There won't be a message consumed.

So i tried to overwrite the SpecificAvroSerde and register the schemas directly and use this deserializer.

public class TestAvroDeserializer<T extends org.apache.avro.specific.SpecificRecord>
        extends SpecificAvroDeserializer<T> implements Deserializer<T> {

    private final KafkaAvroDeserializer inner;

    public TestAvroDeserializer() throws IOException, RestClientException {
        MockSchemaRegistryClient mockedClient = new MockSchemaRegistryClient();

        Schema.Parser parser = new Schema.Parser();
        Schema test2Schema = parser.parse(new File("./src/main/resources/avro/test2.avsc"));
        mockedClient.register("test2-value", test2Schema , 1, 0);
        inner = new KafkaAvroDeserializer(mockedClient);
    }

    /**
     * For testing purposes only.
     */
    TestAvroDeserializer(final SchemaRegistryClient client) throws IOException, RestClientException {
        MockSchemaRegistryClient mockedClient = new MockSchemaRegistryClient();

        Schema.Parser parser = new Schema.Parser();
        Schema test2Schema = parser.parse(new File("./src/main/resources/avro/test2.avsc"));
        mockedClient.register("test2-value", test2Schema , 1, 0);

        inner = new KafkaAvroDeserializer(mockedClient);
    }
}

With this deserializer it won't work too. Does anyone have experience on how to do this tests with EmbeddedKafka and MockSchemaRegistry? Or is there another approach i should use?

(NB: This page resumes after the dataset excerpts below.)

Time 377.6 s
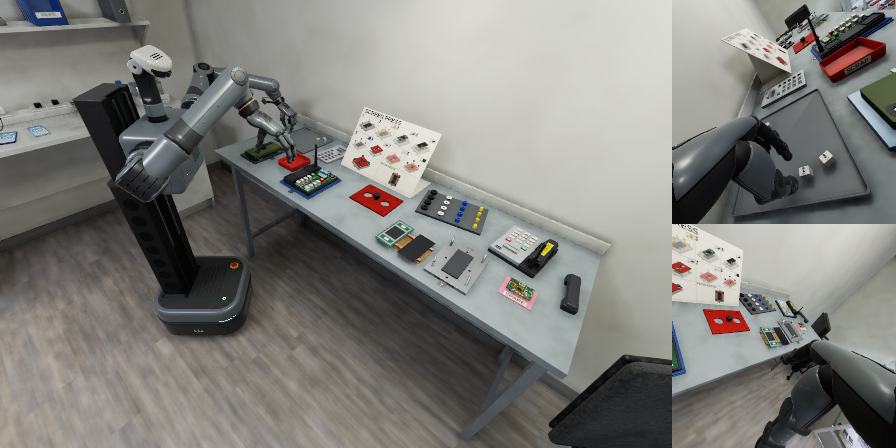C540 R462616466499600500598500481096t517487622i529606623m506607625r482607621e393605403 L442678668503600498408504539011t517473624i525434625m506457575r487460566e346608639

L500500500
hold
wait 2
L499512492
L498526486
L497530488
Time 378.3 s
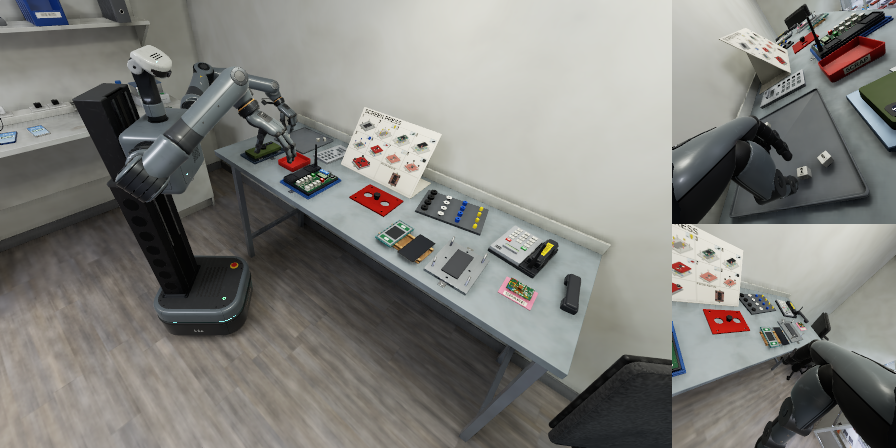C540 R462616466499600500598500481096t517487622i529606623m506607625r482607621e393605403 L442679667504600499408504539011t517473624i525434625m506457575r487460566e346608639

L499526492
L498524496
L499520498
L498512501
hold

I'm very glad if someone can help. Thank you in advance.

Solution

I found an appropriate way of integration testing my topology.

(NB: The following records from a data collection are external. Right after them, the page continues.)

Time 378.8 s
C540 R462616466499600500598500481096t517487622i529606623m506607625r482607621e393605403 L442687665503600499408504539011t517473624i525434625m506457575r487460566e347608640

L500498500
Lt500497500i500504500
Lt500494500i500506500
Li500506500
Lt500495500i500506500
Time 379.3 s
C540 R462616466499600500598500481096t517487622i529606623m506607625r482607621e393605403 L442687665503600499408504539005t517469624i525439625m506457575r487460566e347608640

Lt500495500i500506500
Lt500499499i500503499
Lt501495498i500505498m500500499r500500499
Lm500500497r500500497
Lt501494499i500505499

I use the TopologyTestDriver from the kafka-streams-test-utils package.

Include this dependency to Maven:

<dependency>
    <groupId>org.apache.kafka</groupId>
    <artifactId>kafka-streams-test-utils</artifactId>
    <scope>test</scope>
</dependency>

For the application described in the question setting up the TopologyTestDriver would look like the following. This code is just sequentially to show how it works.

    @Test
    void test() {
        keySerde.configure(Map.of(KafkaAvroSerializerConfig.SCHEMA_REGISTRY_URL_CONFIG, "mock://schemas"), true);
        valueSerdeTopic1.configure(Map.of(KafkaAvroSerializerConfig.SCHEMA_REGISTRY_URL_CONFIG, "mock://schemas"), false);
        valueSerdeTopic2.configure(Map.of(KafkaAvroSerializerConfig.SCHEMA_REGISTRY_URL_CONFIG, "mock://schemas"), false);

        final StreamsBuilder builder = new StreamsBuilder();

        Configuration config = new Configuration(); // class where you declare your spring cloud stream functions
        KStream<String, Topic1> input = builder.stream("topic1", Consumed.with(keySerde, valueSerdeTopic1));

        KStream<String, Topic2> output = config.stream1().apply(input);
        output.to("topic2");

        Topology topology = builder.build();
        Properties streamsConfig = new Properties();

        streamsConfig.putAll(Map.of(
                org.apache.kafka.streams.StreamsConfig.APPLICATION_ID_CONFIG, "toplogy-test-driver",
                org.apache.kafka.streams.StreamsConfig.BOOTSTRAP_SERVERS_CONFIG, "ignored",
                KafkaAvroSerializerConfig.SCHEMA_REGISTRY_URL_CONFIG, "mock://schemas",
                org.apache.kafka.streams.StreamsConfig.DEFAULT_KEY_SERDE_CLASS_CONFIG, PrimitiveAvroSerde.class.getName(),
                org.apache.kafka.streams.StreamsConfig.DEFAULT_VALUE_SERDE_CLASS_CONFIG, SpecificAvroSerde.class.getName()
        ));

        TopologyTestDriver testDriver = new TopologyTestDriver(topology, streamsConfig);
        
        TestInputTopic<String, Topic1> inputTopic = testDriver.createInputTopic("topic1", keySerde.serializer(), valueSerdeTopic1.serializer());
        TestOutputTopic<String, Topic2> outputTopic = testDriver.createOutputTopic("topic2", keySerde.deserializer(), valueSerdeTopic2.deserializer());
        inputTopic.pipeInput("key", topic1AvroModel); // Write to the input topic which applies the topology processor of your spring-cloud-stream app
        KeyValue<String, Topic2> outputRecord = outputTopic.readKeyValue(); // Read from the output topic
    }

If you write more tests i recommend to abstract the setup code to not repeat yourself for each test. I highly suggest this example from the spring-cloud-streams-samples repository, it leaded me to the solution to use TopologyTestDriver.